Article Text
Abstract
Introduction/Background*IVLBCL is a rare subtype of B-cell lymphoma characterised by the proliferation of malignant lymphocytes within vascular lumina in the absence of an extravascular tumour mass. Due to its aggressive nature, systemic disease is often present at the time of diagnosis.

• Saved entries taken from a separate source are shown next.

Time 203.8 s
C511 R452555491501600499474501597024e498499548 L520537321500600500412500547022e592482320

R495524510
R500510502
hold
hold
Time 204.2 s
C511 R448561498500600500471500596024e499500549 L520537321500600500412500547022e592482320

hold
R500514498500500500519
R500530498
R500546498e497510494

Methodology This is a case report of a a 55-year-old Chilean woman who was referred for management of a large complex ovarian mass suspicious for an ovarian neoplasm. She underwent a staging laparotomy, including a total abdominal hysterectomy, bilateral salpingo-oophorectomy, omentectomy and appendicectomy. A large, haemorrhagic, torted left ovarian mass weighing 6kg was removed. The left ovarian cyst showed extensive haemorrhagic infarction related to previous torsion. However, on microscopic examination, the myometrium and endocervical mucosa showed numerous capillaries containing an intravascular population of large lymphoid cells with malignant cytologic atypia. Immunohistochemistry confirmed these cells were of B lymphocyte lineage, hence forming a diagnosis of intravascular large B-cell lymphoma (IVLBCL). Following referral to a haematological oncologist, a positron emission tomography (PET) scan found no other evidence of disease and our patient was recommended for surveillance.

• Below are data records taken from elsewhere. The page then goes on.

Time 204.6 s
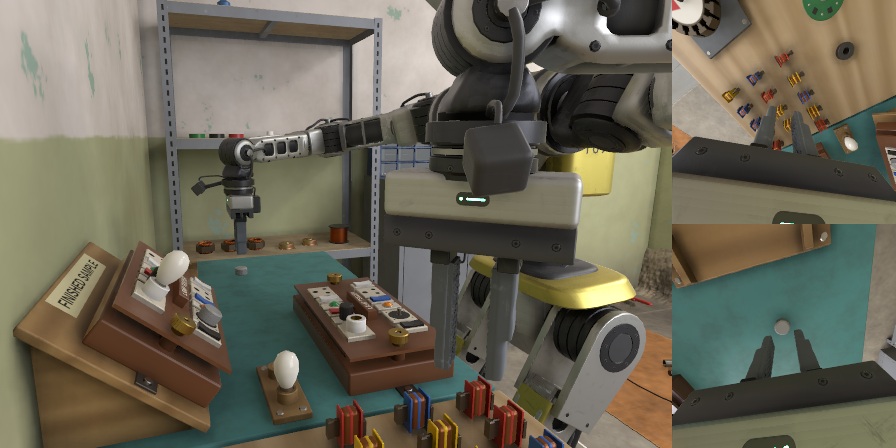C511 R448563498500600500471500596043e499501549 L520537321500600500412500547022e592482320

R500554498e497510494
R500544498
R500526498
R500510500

Result(s)*10 cases have been reported in the uterus, most of which present with abnormal vaginal bleeding or non-specific constitutional symptoms. There is no standardised treatment of IVLBCL, but most cases of uterine IVLBCL have been treated with both surgery and chemotherapy, with variable outcomes.
Conclusion*There is no standardised treatment of IVLBCL, but most cases of uterine IVLBCL have been treated with both surgery and chemotherapy, with variable outcomes.